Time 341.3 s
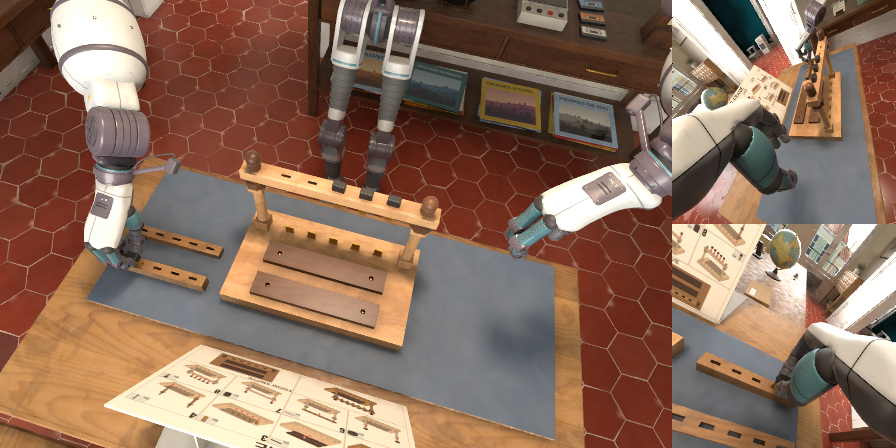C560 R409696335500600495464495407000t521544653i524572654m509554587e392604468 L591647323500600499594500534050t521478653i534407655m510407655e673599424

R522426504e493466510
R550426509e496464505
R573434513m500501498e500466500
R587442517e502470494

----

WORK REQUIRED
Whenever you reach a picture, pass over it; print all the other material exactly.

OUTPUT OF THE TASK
Time 341.3 s
C560 R409696335500600495464495407000t521544653i524572654m509554587e392604468 L591647323500600499594500534050t521478653i534407655m510407655e673599424

R522426504e493466510
R550426509e496464505
R573434513m500501498e500466500
R587442517e502470494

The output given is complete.